One improvement [to the Independence Day worship service] has suggested itself to me as worthy of being incorporated with the plan. The day on which we acknowledge the goodness of God in establishing our own freedom, is a day on which we should do what we can towards letting ‘the oppressed go free.’ As a nation, we are held by peculiar obligations to promote the civil and religious liberation of Africa. The duty has been very generally recognized among American Christian, by the practice of making collections, after the religious services of the day, for the benefit of the American Colonization Society. Of that institution, I design to express no opinion—none certainly of an unfavourable character. But the fact, that the Domestic and Foreign Missionary Society of our Church, has been… desirous of establishing a Mission there, with the recent resolution of the Board of Directors, instructing the Executive Committee to send two Missionaries to Africa with all convenient speed, has seemed to me, to call especially for our approbation and patronage. I propose, therefore, that the services of the day be partly of a Missionary character; and that a collection be recommended in all the Churches of the Diocese,—the proceeds of which, shall be transmitted to the Treasurer of the Society above named, in aid of Missions to Africa.[15]


Church giving to the ACS that year from St. Peter’s Church, Perth Amboy surpassed its giving to the Episcopal Domestic and Foreign Missionary Society, and the ACS was the only non-Episcopal organization designated in its giving.[16] Giving to the ACS that year from Trinity Church, Newark was similarly significant, outpacing other categories of giving, and singling out the ACS as the only non-Episcopal organization receiving funds.[17]
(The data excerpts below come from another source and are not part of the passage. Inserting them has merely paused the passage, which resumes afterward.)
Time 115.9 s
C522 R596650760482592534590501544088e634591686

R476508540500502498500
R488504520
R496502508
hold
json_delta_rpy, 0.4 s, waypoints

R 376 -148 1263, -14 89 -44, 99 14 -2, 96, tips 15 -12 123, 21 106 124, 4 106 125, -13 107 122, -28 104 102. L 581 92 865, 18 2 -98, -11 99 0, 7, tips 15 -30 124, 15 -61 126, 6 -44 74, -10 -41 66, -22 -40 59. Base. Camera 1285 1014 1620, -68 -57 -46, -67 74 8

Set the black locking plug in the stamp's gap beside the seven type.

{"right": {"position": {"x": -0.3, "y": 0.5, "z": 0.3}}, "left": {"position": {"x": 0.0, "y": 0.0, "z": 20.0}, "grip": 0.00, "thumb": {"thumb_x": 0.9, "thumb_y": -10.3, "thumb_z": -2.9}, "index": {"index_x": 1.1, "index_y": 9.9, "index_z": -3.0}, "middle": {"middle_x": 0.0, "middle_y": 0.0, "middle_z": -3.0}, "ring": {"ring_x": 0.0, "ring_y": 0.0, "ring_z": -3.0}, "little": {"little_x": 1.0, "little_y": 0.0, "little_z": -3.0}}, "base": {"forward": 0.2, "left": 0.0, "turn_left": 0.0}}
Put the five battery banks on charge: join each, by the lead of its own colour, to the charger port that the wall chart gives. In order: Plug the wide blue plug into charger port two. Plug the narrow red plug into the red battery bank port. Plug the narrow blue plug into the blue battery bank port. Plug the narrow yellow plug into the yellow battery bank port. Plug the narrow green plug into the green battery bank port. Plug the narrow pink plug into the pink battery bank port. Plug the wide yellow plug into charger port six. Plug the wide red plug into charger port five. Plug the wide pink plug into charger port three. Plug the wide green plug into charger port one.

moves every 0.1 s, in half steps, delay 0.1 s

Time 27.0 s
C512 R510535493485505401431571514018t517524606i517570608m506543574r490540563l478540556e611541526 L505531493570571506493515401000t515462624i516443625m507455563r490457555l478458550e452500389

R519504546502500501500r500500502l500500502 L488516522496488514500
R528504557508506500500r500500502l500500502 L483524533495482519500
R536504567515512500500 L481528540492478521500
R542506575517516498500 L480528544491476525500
            Doane’s address had a significant effect. Giving to both the ACS and the Episcopal African Mission increased dramatically during his tenure, with churches often designating gifts to both initiatives. Reports of congregational giving between 1834 and 1856[18] reveal donations to the ACS from Trinity Church (Newark), St. Peter’s Church (Perth Amboy), Christ Church (New Brunswick), and St. John’s Church (Somerville). However, congregational giving to the Episcopal “African Mission” to Liberia, which cooperated with the ACS, exploded following Doane’s exhortation, with regular donations appearing during this same period from the following congregations:

 

            St. Peter’s Church, Perth Amboy

            St. Andrew’s Church, Mt. Holly

            St. Mark’s Church, Orange

            St. James Church, Piscataway

            Trinity Church, Woodbridge

            St. James Church, Knowlton

            St. Luke’s Church, Hope

            Christ Church, Shrewsbury

            St. John’s Church, Elizabethtown

            St. Paul’s Church, Hoboken

            St. Peter’s Church, Berkeley at Clarksboro

            Christ Church, Middletown

            Trinity Chapel, Red Bank

            St. Stephen’s, Mullica Hill

            St. Peter’s Church, Morristown

            Church of the Redeemer, Morristown

 

Beyond the aforementioned Episcopal strategic cooperation with the ACS in Liberia, at the national level in the U.S., and even at the state Diocesan level, there was significant Episcopal collaboration with the ACS at the local level in New Jersey as well, even beyond the founding of the state auxiliary. For instance, when the Newark, New Jersey auxiliary of the ACS was formed in 1838, the Rev. Matthew H. Henderson (rector) and Joel W. Condit, Jabez Hays, David Clarkson, and Silas Merchant (lay leaders) of Trinity Church (Episcopal), Newark were elected managers of the Society, while Hanford Smith, another lay leader at Trinity was elected Vice President.[19] J. C. Garthwaite, a lay leader of Grace Church (Episcopal), Newark was also elected a manager, as was the Rev. Dr. George T. Chapman, then rector of Grace Church. Clearly, Episcopalians were disproportionately represented among the leadership of the local auxiliary compared to their overall presence in the city, indicating a very strong interest in and support for the initiative.[20]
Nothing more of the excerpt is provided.